Investors who like to manage their portfolios themselves might be interested in adding some individual REITs after careful analysis. And unlike some other sectors, like biotech, the business model of some equity REITs can be easily understood by everyday investors.

Continue to the next chapter to read about some metrics that are often cited and looked at by REIT analysts.

Investing in REITs

Metrics for REITs

The most important and most widely used indicator used to describe a REIT’s size and assess its value is Net Asset Value (NAV).

The NAV is the market value of all the company’s assets, like their properties and cash on hand, after subtracting the market value of all its liabilities and obligations.

Historically, REITs often trade around or close to their NAV per share, as the NAV reflects an estimate of the actual value of the properties. Note that the NAV can differ from the book value. For example, a REIT might have purchased a mall a decade ago. If that mall performed poorly and is not expected to rebound, the book value will be much higher than what is accounted for in the NAV.

Depending on the prevailing market sentiment, you can sometimes buy REITs below their NAV, which can be similar to buying real estate at a bargain price.

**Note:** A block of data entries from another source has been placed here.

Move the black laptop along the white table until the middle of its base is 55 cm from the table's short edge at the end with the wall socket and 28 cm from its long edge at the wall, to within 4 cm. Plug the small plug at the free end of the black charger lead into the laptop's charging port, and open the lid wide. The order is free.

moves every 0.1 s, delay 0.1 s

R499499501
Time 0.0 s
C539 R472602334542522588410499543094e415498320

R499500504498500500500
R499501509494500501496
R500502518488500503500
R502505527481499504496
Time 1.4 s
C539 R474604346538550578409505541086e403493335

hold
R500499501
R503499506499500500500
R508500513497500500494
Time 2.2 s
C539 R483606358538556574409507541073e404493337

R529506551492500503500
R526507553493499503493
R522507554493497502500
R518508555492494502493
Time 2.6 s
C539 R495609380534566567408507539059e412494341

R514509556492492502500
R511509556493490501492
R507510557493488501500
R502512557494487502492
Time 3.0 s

Note that if a REIT trades above its NAV, it makes sense to issue new shares if they use the proceeds to expand their business, thus creating additional value for shareholders.

Conversely, if the share price is significantly below the NAV, issuing new shares would be a dilutive move and frowned upon by investors.

The most commonly accepted and reported measure of a REIT’s operating performance is FFO, or Funds From Operations. It is equal to a REIT’s net income, excluding gains or losses from sales of property and adding real estate depreciation.

If you deduct the amount spent on investments (capital expenditures, or capex) from the FFO, you’ll arrive at the Adjusted Funds from Operations (AFFO).